My experience is *anyone* can enjoy and be competent at maths - one of the
greatest and most aesthetic arts.
There seem to be only two reasons why people have difficulty with or dislike
maths:
1. They missed a bit and it was difficult from then on. This can be as
simple as having a week off in primary school
2. They were conditioned by other people to dislike maths.
The solution is often easy - acquire what was missing from someone who
delights in maths.
Best wishes,
Terry
-----Original Message-----
From: PhD-Design - This list is for discussion of PhD studies and related
research in Design [mailto:[log in to unmask]] On Behalf Of Don
Norman
Sent: Monday, 14 January 2013 11:47 PM
To: Dr Terence Love
Subject: Math and Engineering for Designers
Changing the subject line to represent the contents of this discussion
On Sun, Jan 13, 2013 at 8:32 PM, Francois Nsenga <[log in to unmask]> wrote:
> Perhaps students in Design need a specially related Maths course.
> Perhaps there is a better way to teach Maths to those 'not born
mathematicians'.
>
Thank you Francois.
The worst way to learn math is from a maths professor. Same too for almost
any subject: don't learn it from a professor in the field unless that is
your major.
The best way for designers to learn math, engineering, statistics,
psychology is for the design department to have faculty who are
knowledgable in those topics and to have those faculty teach. This is how
it is often done in many departments - the department has people who
understand the department and what its students need. They then teach that..

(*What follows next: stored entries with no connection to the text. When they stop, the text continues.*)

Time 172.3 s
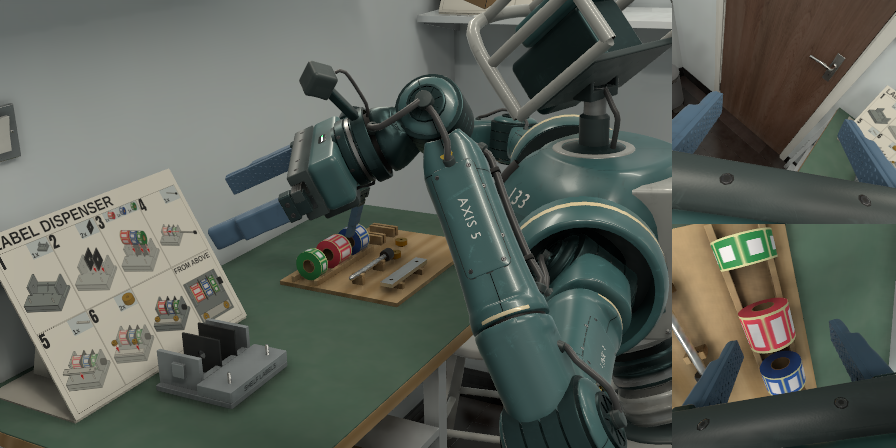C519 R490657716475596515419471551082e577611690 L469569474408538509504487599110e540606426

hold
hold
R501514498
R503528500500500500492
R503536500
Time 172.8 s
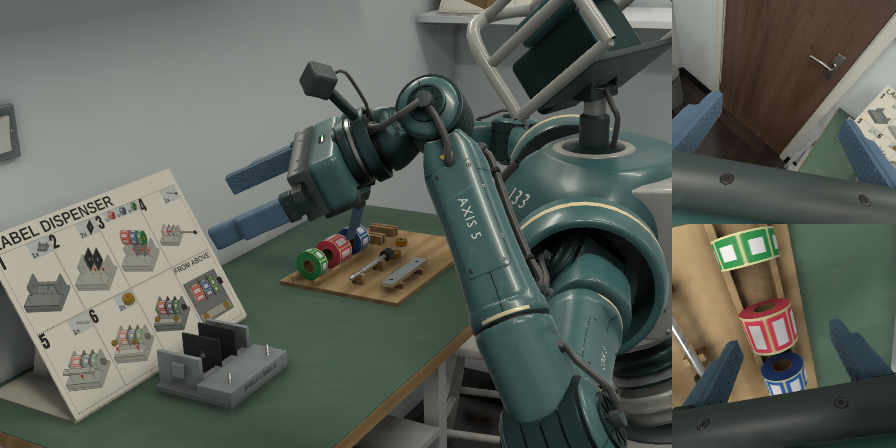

Statistics is often taught in the discipline. Psychologists, sociologists,
engineers have their own faculty teach it to students. Engineers often have
their own courses in computer programming, not taught by computer
scientists. (Mind you, the disciplines object, callng senate faculty
meetings and all that. Tough. )
Designers have Arduino, thank goodness.
There are many people on design faculty with training in computer science,
psychology, .... They know what designers need. They are the ones to
figure out the best way to teach.
--
Most professors don't know how to teach. Worse, the emphasis should not be
on teaching, it should be on learning. Professors in a discipline want to be
thorough and rigorous. That's fine for major, but not for non-majors.
I bet many of you have successful case stories you could tell. Tell them.
After we hear them, I bet we could generalize to a universal solution.
Don
Don Norman
Nielsen Norman Group, IDEO Fellow
[log in to unmask] www.jnd.org http://www.core77.com/blog/columns/
Latest book: "Living with Complexity <http://www.jnd.org/books.html#608>"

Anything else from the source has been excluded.